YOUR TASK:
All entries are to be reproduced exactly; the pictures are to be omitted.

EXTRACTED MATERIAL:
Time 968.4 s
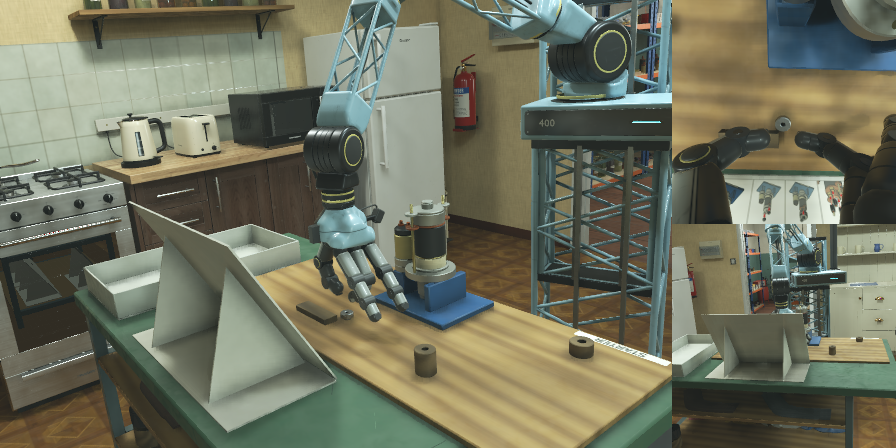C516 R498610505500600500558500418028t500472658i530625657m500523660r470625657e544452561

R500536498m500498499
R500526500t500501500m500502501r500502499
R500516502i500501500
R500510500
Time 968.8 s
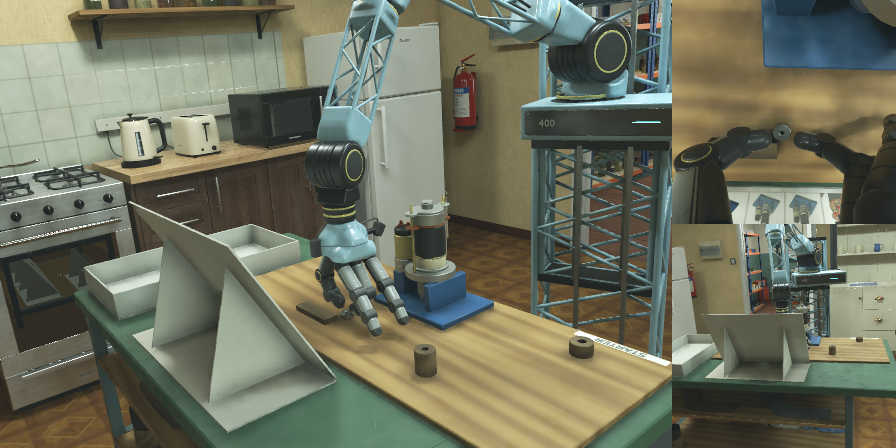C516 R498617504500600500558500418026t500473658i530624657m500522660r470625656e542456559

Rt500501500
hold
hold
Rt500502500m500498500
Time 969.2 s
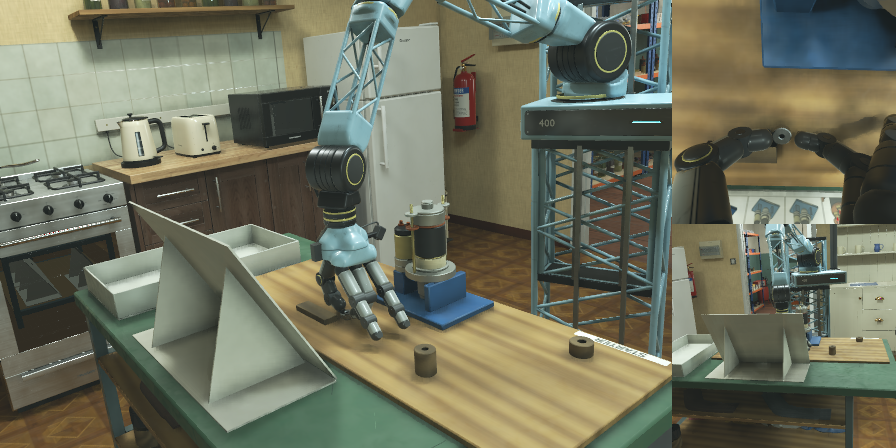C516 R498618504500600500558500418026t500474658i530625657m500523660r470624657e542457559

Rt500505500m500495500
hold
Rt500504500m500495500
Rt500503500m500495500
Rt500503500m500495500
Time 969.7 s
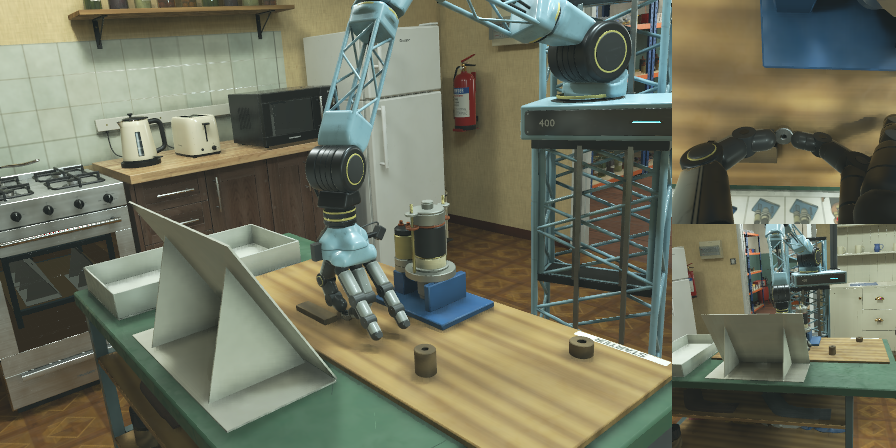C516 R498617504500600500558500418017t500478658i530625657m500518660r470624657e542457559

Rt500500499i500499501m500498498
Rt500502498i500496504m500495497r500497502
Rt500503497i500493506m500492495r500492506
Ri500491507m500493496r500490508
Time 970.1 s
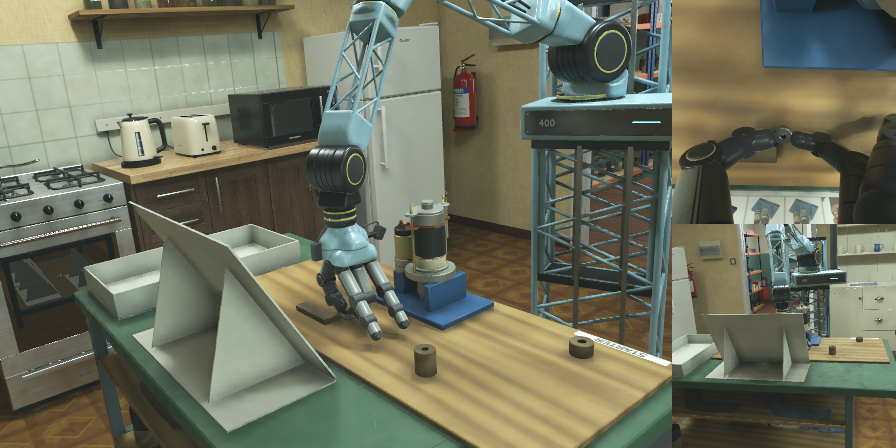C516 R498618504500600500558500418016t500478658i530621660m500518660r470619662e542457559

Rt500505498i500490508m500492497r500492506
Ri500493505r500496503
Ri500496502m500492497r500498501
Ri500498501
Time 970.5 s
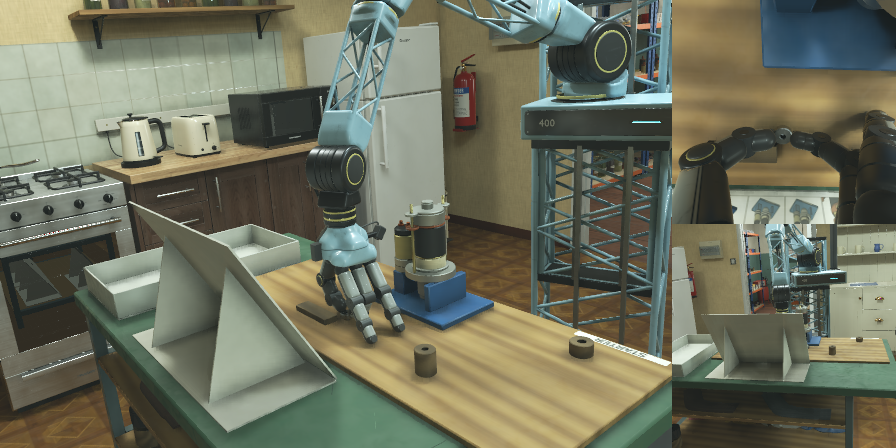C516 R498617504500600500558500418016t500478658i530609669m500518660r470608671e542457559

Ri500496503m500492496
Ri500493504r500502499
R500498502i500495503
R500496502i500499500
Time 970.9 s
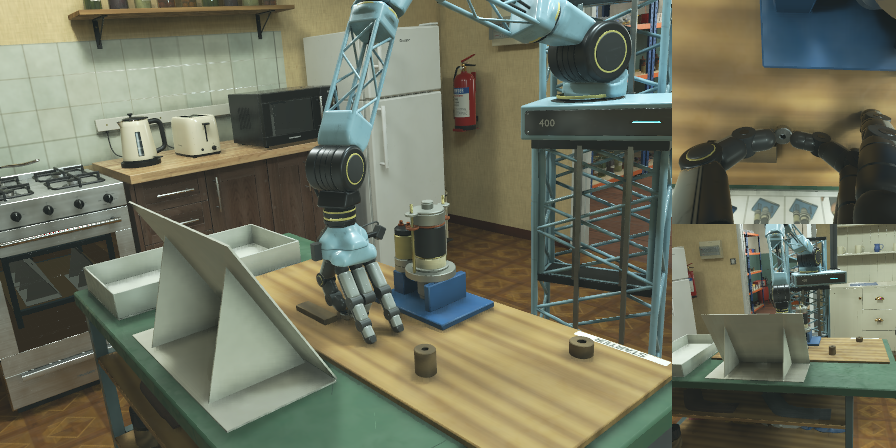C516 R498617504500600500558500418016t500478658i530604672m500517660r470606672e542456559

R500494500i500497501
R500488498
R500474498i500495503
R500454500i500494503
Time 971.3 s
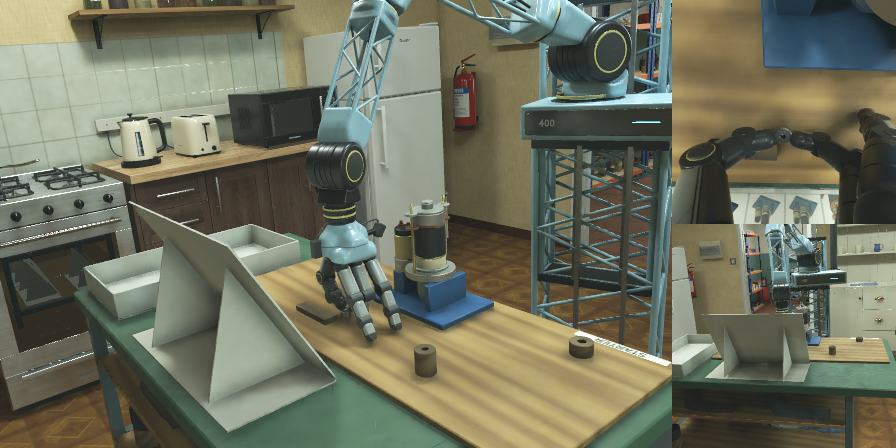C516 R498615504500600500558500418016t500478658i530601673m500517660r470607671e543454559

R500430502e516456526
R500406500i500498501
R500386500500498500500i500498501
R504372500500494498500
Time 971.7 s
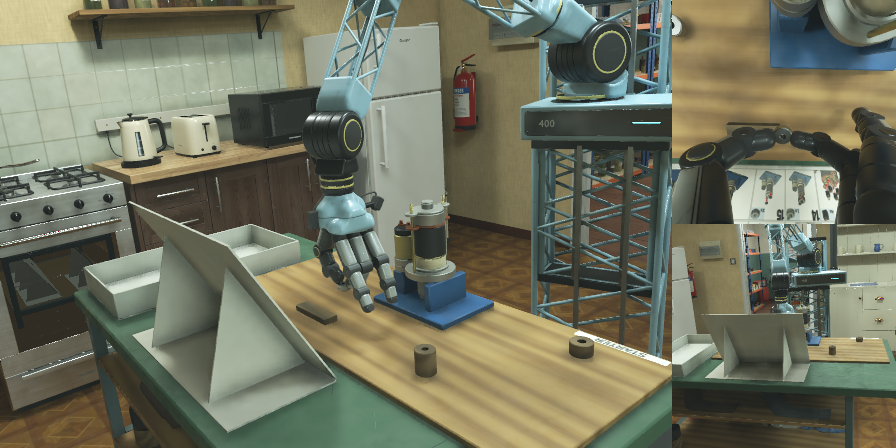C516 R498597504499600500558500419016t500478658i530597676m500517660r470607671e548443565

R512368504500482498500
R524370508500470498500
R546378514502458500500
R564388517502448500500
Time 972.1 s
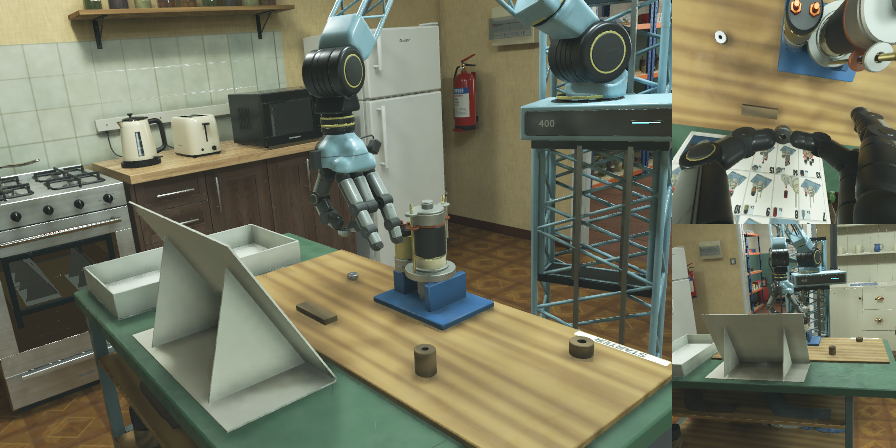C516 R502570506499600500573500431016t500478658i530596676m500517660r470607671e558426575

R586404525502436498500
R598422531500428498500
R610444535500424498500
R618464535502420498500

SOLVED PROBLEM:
Time 968.4 s
C516 R498610505500600500558500418028t500472658i530625657m500523660r470625657e544452561

R500536498m500498499
R500526500t500501500m500502501r500502499
R500516502i500501500
R500510500
Time 968.8 s
C516 R498617504500600500558500418026t500473658i530624657m500522660r470625656e542456559

Rt500501500
hold
hold
Rt500502500m500498500
Time 969.2 s
C516 R498618504500600500558500418026t500474658i530625657m500523660r470624657e542457559

Rt500505500m500495500
hold
Rt500504500m500495500
Rt500503500m500495500
Rt500503500m500495500
Time 969.7 s
C516 R498617504500600500558500418017t500478658i530625657m500518660r470624657e542457559

Rt500500499i500499501m500498498
Rt500502498i500496504m500495497r500497502
Rt500503497i500493506m500492495r500492506
Ri500491507m500493496r500490508
Time 970.1 s
C516 R498618504500600500558500418016t500478658i530621660m500518660r470619662e542457559

Rt500505498i500490508m500492497r500492506
Ri500493505r500496503
Ri500496502m500492497r500498501
Ri500498501
Time 970.5 s
C516 R498617504500600500558500418016t500478658i530609669m500518660r470608671e542457559

Ri500496503m500492496
Ri500493504r500502499
R500498502i500495503
R500496502i500499500
Time 970.9 s
C516 R498617504500600500558500418016t500478658i530604672m500517660r470606672e542456559

R500494500i500497501
R500488498
R500474498i500495503
R500454500i500494503
Time 971.3 s
C516 R498615504500600500558500418016t500478658i530601673m500517660r470607671e543454559

R500430502e516456526
R500406500i500498501
R500386500500498500500i500498501
R504372500500494498500
Time 971.7 s
C516 R498597504499600500558500419016t500478658i530597676m500517660r470607671e548443565

R512368504500482498500
R524370508500470498500
R546378514502458500500
R564388517502448500500
Time 972.1 s
C516 R502570506499600500573500431016t500478658i530596676m500517660r470607671e558426575

R586404525502436498500
R598422531500428498500
R610444535500424498500
R618464535502420498500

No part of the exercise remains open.